EXHIBIT 5.1

                                 PIPER & MARBURY
                                     L.L.P.

                              CHARLES CENTER SOUTH
                             36 SOUTH CHARLES STREET
                         BALTIMORE, MARYLAND 21201-3018
                                   410-539-2530                    WASHINGTON
                                FAX: 410-539-0489                   NEW YORK

                                                                  PHILADELPHIA
                                                                     EASTON



                                September 8, 1999



Chesapeake Biological Laboratories, Inc.
1111 South Paca Street
Baltimore, Maryland 21230

                     Re: REGISTRATION STATEMENT ON FORM S-3

Ladies and Gentlemen:

         We have acted as counsel to Chesapeake Biological Laboratories, Inc., a
Maryland corporation (the "Company"), in connection with the Company's
Registration Statement on Form S-3 (the "Registration Statement") filed on the
date hereof with the Securities and Exchange Commission (the "Commission") under
the Securities Act of 1933, as amended (the "Act").
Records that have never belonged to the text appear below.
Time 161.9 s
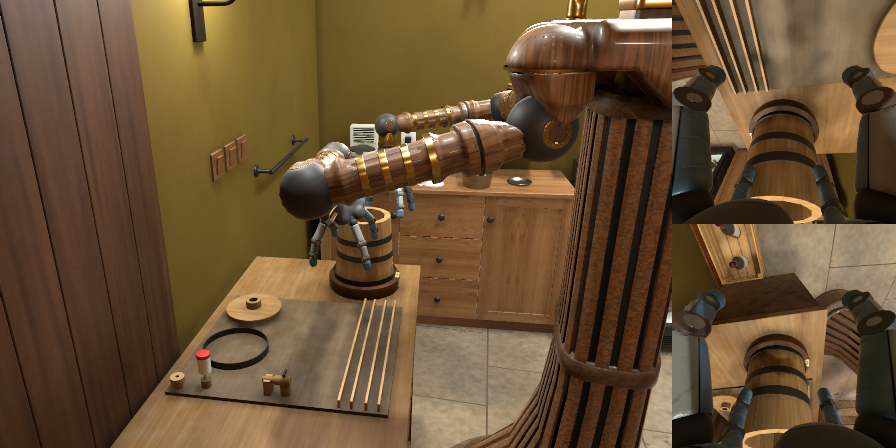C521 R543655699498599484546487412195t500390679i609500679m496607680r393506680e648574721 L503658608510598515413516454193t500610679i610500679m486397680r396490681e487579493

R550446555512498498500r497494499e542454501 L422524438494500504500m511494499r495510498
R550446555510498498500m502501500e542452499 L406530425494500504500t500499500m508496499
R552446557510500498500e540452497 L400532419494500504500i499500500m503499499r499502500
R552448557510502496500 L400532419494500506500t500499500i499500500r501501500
The Registration Statement
relates to 1,385,751 shares of the Company's common stock, par value $.01 per
share (the "Shares"), which were previously issued by the Company or are subject
to issuance upon conversion of outstanding Preferred Stock or Warrants. All
shares are being registered for resale by the holders thereof.

         In this capacity, we have examined the Company's Charter and By-Laws,
the proceedings of the Board of Directors of the Company relating to the
issuance of the Shares and such other documents, instruments and matters of law
as we have deemed necessary to the rendering of this opinion. In such
examination, we have assumed the genuineness of all signatures, the authenticity
of all documents submitted to us as originals, and the conformity with originals
of all documents submitted to us as copies.

         Based upon the foregoing, we are of the opinion and advise you that
each of the Shares that is currently outstanding has been, and all Shares
issuable upon conversion of Preferred Stock or exercise of Warrants will be upon
conversion or exercise, duly authorized and validly issued and is fully paid and
nonassessable.

         We hereby consent to the filing of this opinion as an exhibit to the
Registration Statement. In giving our consent, we do not thereby admit that we
are in the category of persons whose consent is required under Section 7 of the
Act or the Rules and Regulations of the Commission thereunder.

                                       Very truly yours,
                                       /s/ Piper &
                                       Marbury L.L.P.